GCC has an interesting optimization that seems to eliminate the heap allocation altogether if it is unused. If we remove the loop initializing the allocated memory (and increase the size from 1024
to 1024 * 1024
), GCC is better than both the new and old clang interpreters:
$ hyperfine -r 30 -w 3 'bin/clang -c new-delete.cpp -std=c++23 -fconstexpr-steps=1000000000'
Benchmark 1: bin/clang -c new-delete.cpp -std=c++23 -fconstexpr-steps=1000000000
Time (mean ± σ): 1048.113 s ± 19.781 s [User: 783.382 s, System: 263.909 s]
Range (min … max): 1008.151 s … 1082.708 s 30 runs
$ hyperfine -r 30 -w 3 'bin/clang -c new-delete.cpp -std=c++23 -fconstexpr-steps=1000000000 -fexperimental-new-constant-interpreter'
Benchmark 1: bin/clang -c new-delete.cpp -std=c++23 -fconstexpr-steps=1000000000 -fexperimental-new-constant-interpreter
Time (mean ± σ): 439.9 ms ± 19.2 ms [User: 421.7 ms, System: 17.5 ms]
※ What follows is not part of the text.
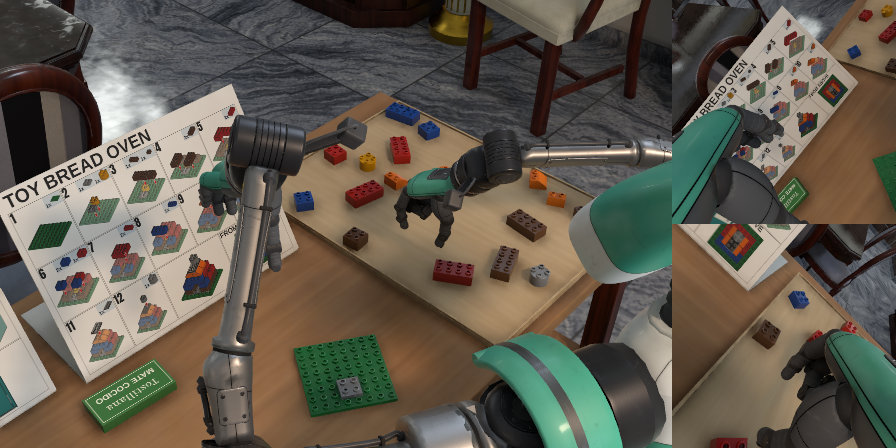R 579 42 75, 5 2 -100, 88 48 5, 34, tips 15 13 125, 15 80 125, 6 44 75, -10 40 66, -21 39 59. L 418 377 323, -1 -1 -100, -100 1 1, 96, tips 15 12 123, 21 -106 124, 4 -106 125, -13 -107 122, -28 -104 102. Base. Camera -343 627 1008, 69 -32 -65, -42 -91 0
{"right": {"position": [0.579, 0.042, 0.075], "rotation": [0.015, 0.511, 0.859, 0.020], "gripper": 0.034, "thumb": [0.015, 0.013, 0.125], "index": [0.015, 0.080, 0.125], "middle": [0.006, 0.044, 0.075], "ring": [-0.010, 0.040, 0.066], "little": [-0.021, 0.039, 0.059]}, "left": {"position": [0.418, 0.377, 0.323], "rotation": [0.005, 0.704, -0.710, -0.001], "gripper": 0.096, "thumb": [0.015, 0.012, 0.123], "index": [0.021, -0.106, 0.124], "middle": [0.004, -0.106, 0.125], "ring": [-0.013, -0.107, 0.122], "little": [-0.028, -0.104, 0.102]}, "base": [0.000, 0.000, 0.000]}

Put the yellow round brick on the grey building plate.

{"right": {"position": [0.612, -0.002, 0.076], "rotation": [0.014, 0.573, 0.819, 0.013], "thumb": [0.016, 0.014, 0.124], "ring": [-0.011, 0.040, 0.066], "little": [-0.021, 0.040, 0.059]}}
Range (min … max): 406.7 ms … 475.7 ms 30 runs
$ hyperfine -r 30 -w 3 '/usr/bin/g++ -c new-delete.cpp -std=c++23 -fconstexpr-ops-limit=1000000000'
Benchmark 1: /usr/bin/g++ -c new-delete.cpp -std=c++23 -fconstexpr-ops-limit=1000000000
Time (mean ± σ): 116.8 ms ± 23.8 ms [User: 101.0 ms, System: 15.7 ms]
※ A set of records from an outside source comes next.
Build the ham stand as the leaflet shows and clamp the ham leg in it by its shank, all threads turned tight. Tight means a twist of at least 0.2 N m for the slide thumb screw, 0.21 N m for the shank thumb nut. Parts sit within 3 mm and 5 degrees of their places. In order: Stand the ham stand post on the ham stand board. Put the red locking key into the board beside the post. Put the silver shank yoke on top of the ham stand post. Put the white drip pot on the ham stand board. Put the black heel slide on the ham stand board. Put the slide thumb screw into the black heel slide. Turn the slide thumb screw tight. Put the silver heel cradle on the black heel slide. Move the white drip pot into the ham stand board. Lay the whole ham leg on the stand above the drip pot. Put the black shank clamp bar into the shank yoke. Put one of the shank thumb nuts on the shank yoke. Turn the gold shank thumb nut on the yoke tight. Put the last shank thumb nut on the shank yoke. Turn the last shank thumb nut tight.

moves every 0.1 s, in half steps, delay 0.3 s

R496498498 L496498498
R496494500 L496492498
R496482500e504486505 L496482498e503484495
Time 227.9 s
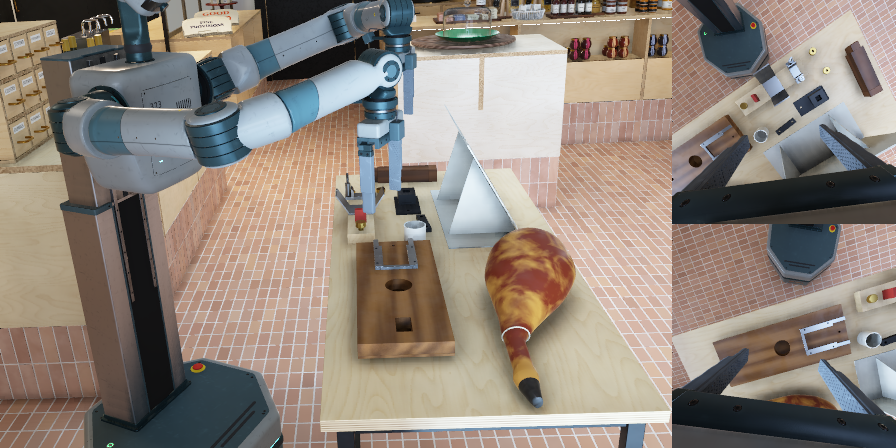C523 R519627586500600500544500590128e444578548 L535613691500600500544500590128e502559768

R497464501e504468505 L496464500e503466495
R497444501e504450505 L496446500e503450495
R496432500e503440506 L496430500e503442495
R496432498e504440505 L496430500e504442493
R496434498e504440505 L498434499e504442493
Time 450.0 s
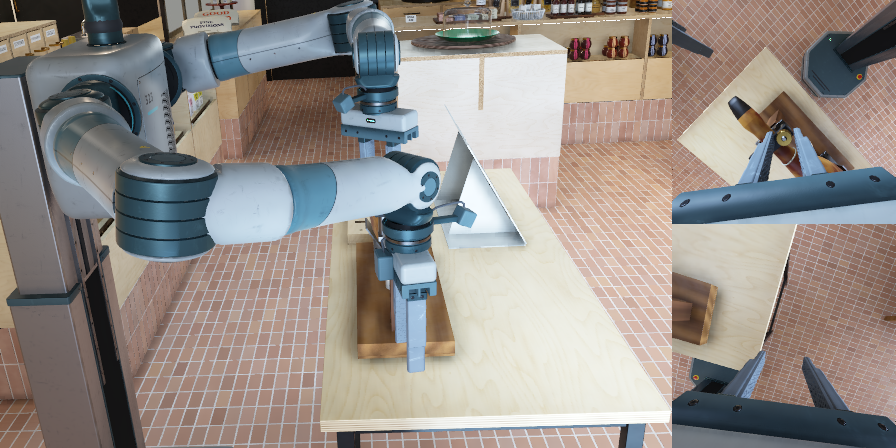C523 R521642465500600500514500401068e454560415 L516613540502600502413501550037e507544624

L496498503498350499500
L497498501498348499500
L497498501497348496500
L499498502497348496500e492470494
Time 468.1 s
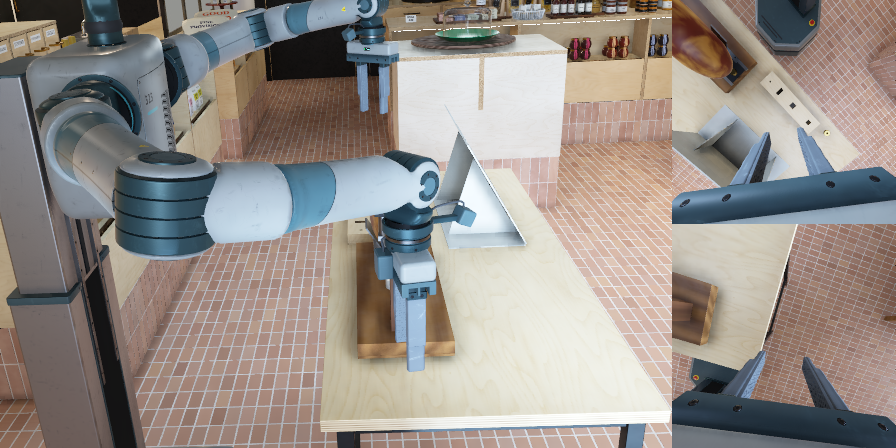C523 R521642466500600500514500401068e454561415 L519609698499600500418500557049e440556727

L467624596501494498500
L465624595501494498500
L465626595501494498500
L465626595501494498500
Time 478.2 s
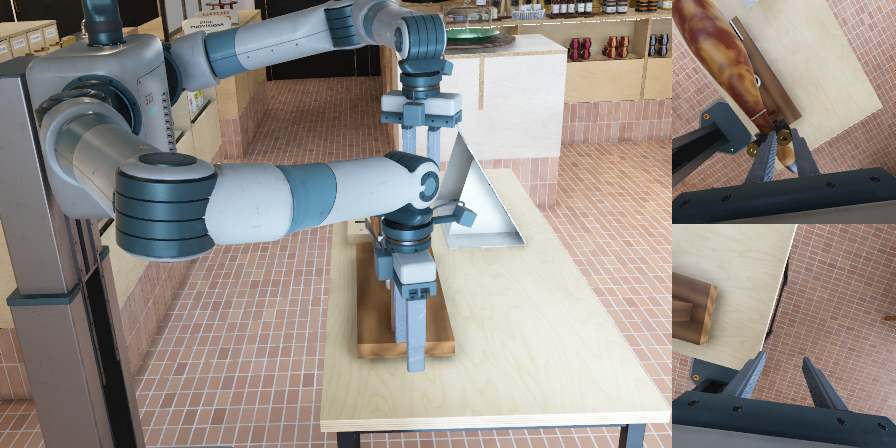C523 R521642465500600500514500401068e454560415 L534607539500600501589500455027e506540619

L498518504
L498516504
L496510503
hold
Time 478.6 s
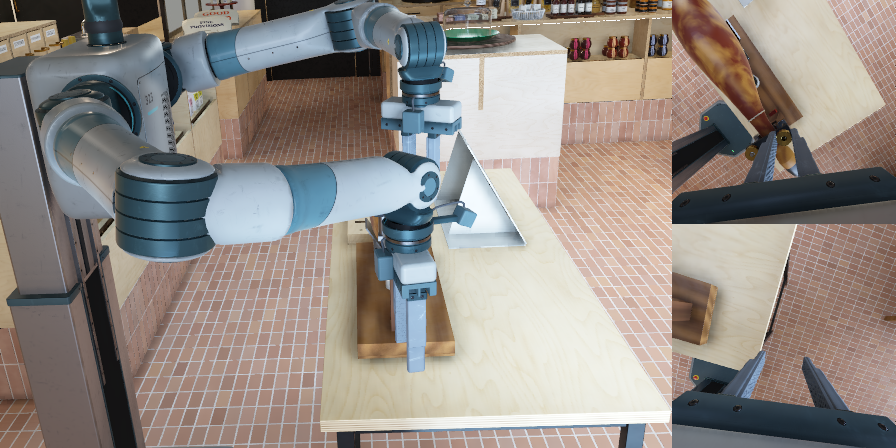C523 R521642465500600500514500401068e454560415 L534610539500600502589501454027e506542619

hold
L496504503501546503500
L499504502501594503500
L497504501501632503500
Range (min … max): 91.4 ms … 152.4 ms 30 runs
In this case, clang with the current interpreter is much slower than both GCC and the bytecode interpreter. Note the logarithmic Y axis in Figure 5,

GCC is almost four times as fast as the bytecode interpreter. It either removes the heap allocation entirely or new + delete expressions are just very efficiently implemented. I have not profiled clang with the current interpreter thoroughly but I can imagine that zero-initializing the APValue (the data structure clang uses to represent compile-time evaluated values) of the array already takes that long.
Further work
There are still a few features that need to be implemented, and definitely a few underlying problems. I’ve added a clang:bytecode label in GitHub to track several of them in the upstream LLVM repository.
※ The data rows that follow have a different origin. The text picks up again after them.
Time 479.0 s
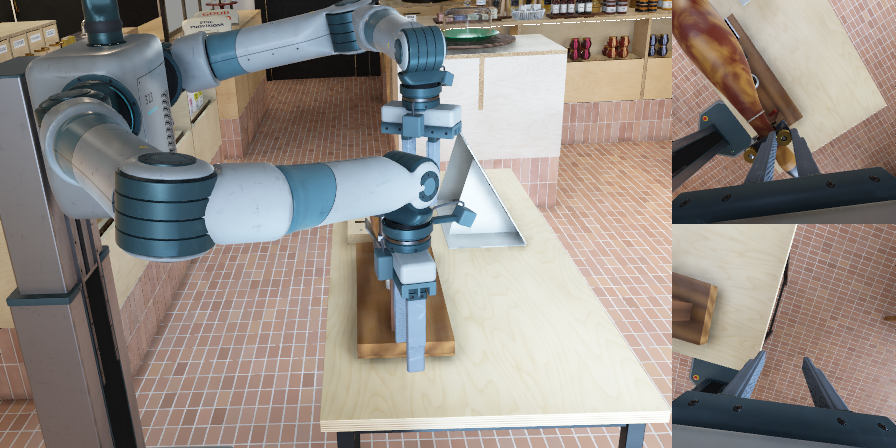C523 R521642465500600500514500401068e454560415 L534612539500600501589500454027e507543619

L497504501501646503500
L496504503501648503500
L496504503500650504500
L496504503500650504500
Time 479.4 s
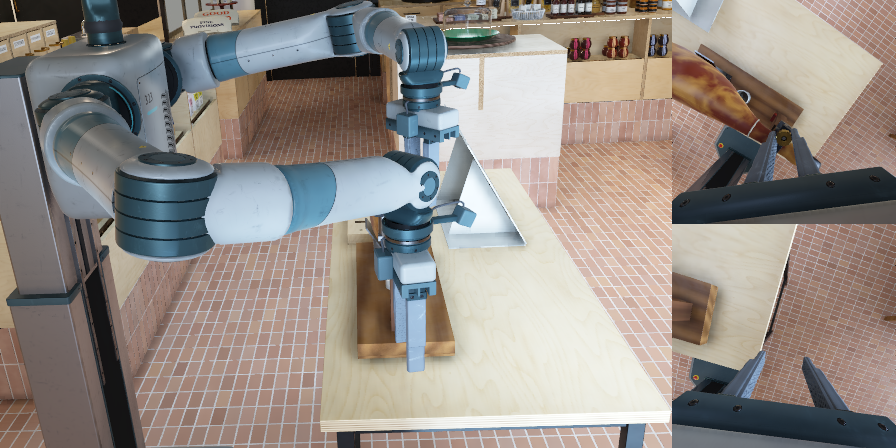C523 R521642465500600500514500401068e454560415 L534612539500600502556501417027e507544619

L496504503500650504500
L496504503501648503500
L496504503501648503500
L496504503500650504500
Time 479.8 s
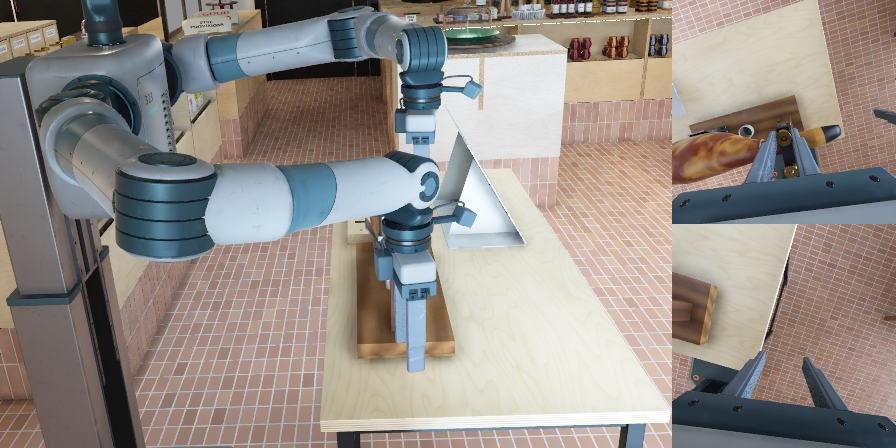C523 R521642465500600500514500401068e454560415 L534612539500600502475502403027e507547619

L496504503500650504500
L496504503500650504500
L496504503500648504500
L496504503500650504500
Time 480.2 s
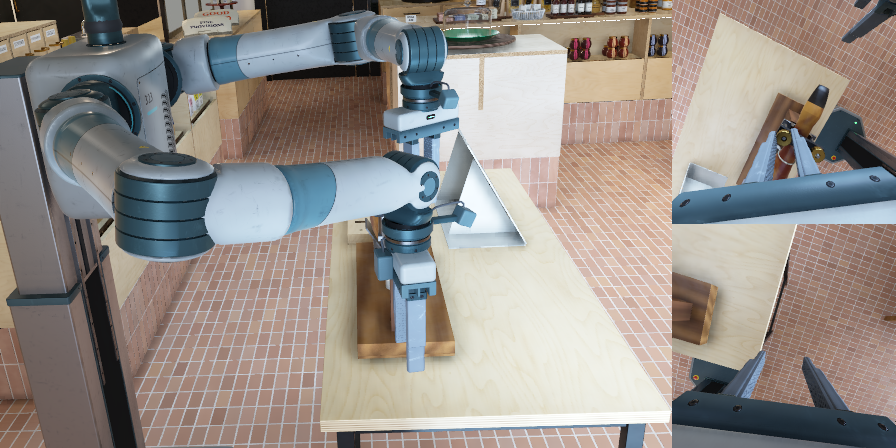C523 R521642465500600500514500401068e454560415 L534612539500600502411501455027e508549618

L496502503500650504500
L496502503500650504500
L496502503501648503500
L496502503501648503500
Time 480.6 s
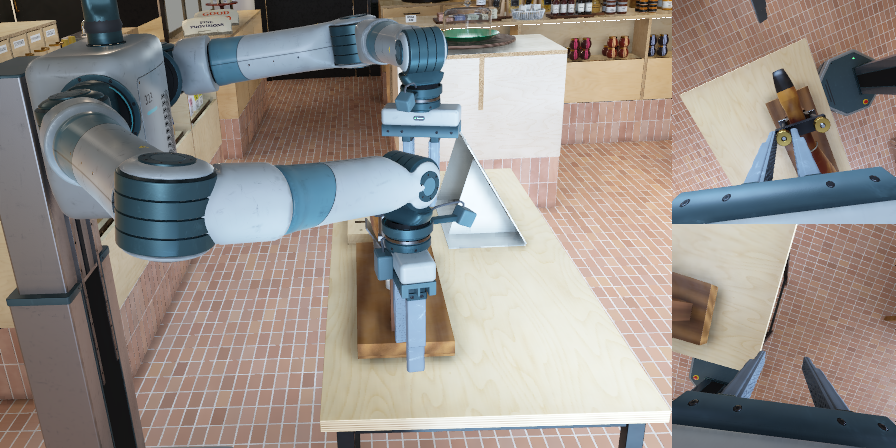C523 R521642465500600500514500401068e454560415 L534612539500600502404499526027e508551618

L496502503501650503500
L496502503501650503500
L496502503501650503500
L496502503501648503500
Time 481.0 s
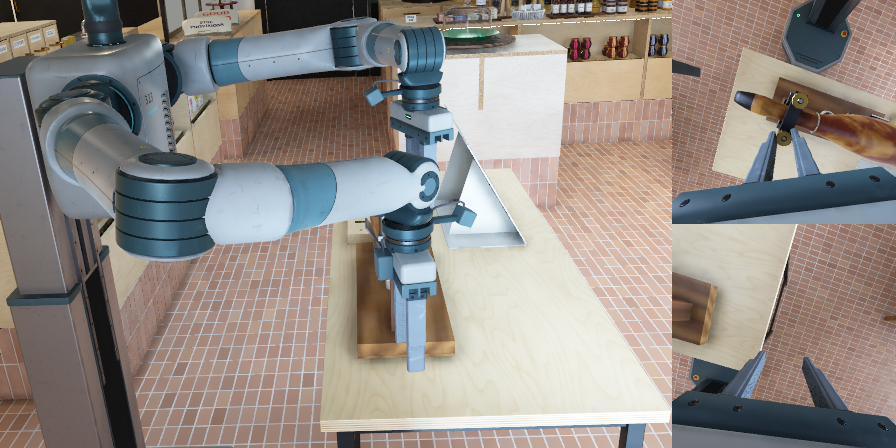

I'll continue working on this project, and I’ve also asked for help on the LLVM Discourse. Other people have also implemented a lot of the recent vector elementwise builtins. So if you’re interested, you can always try to compile your favorite C or C++ project with -fexperimental-new-constant-interpreter and report all problems (or successes!) you find. Any implementation help is also highly appreciated, of course.
Part of me hopes that this is the last blog post I write about this topic, but see you next year!